More bluntly comforting is an appetizer of a “slow poached farmhouse egg” — the poaching of eggs is all the upscale restaurant rage these days — that’s served with a potato pancake under foot and pancetta. If that sounds a lot like breakfast, that’s how it tastes too: breakfast-y, maybe too much so, and somewhat on the leaden side for an appetizer.

My friends and I also tried a jumbo lump crab cake that wasn’t so much a big crunchy puck as a multi-tiered production in which the celeriac remoulade sometimes eclipsed the crab.

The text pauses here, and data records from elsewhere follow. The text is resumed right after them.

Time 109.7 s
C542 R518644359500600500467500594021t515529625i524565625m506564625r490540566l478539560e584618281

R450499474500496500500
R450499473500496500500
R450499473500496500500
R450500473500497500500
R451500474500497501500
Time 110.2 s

For entrees, salmon poached in olive oil, with a caviar dressing, was a supple, silky treat, at least for anyone who likes his or her salmon on the very rare side, as I often do.

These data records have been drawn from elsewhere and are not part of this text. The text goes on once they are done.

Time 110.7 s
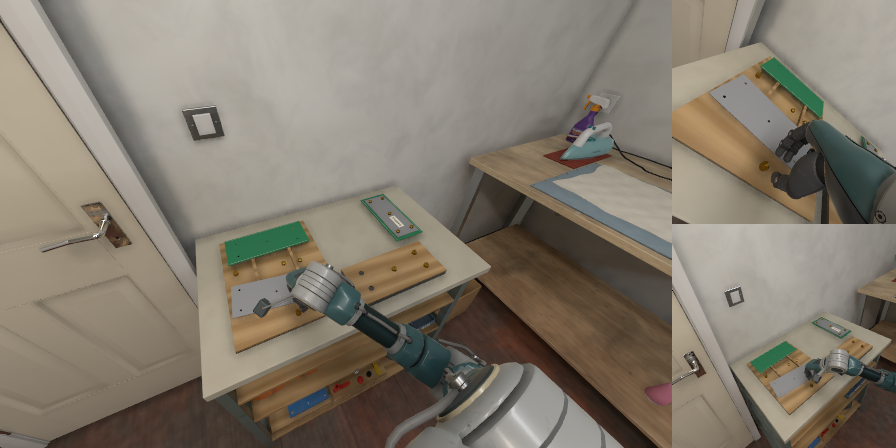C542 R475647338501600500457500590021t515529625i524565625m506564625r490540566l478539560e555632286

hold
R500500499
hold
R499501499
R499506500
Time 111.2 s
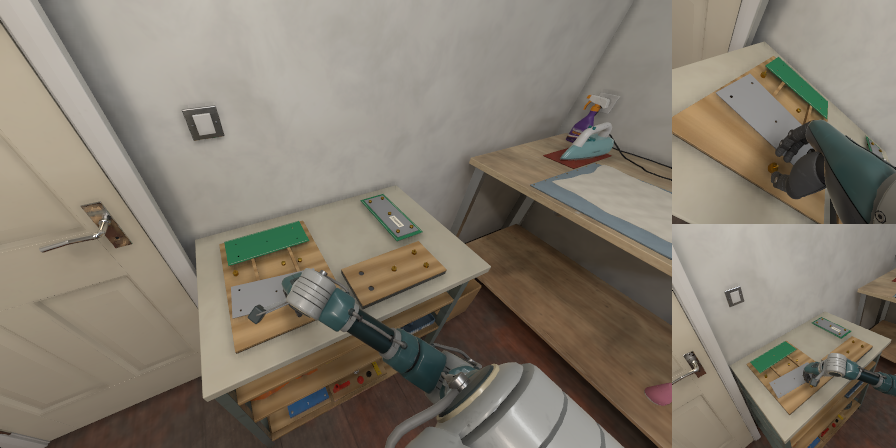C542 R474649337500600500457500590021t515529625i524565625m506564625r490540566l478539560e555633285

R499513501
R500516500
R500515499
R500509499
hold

Less impressive were a pan-roasted veal chop which, at $46, didn’t have the heft you might expect, and an overcooked skate wing stuffed with foie gras, which had turned chalky.

Some of the other entrees on a recent menu: black bass “en papillotte,” a rib-eye, milk-fed poularde, short rib pot au feu. Some other appetizers: a sweet onion tart, roasted chestnut soup, acorn squash risotto.

There seemed to be a careful distribution of lighter and heavier, fishier and meatier. Whether it’s distinctive enough to lure people through that deep lobby remains to be seen.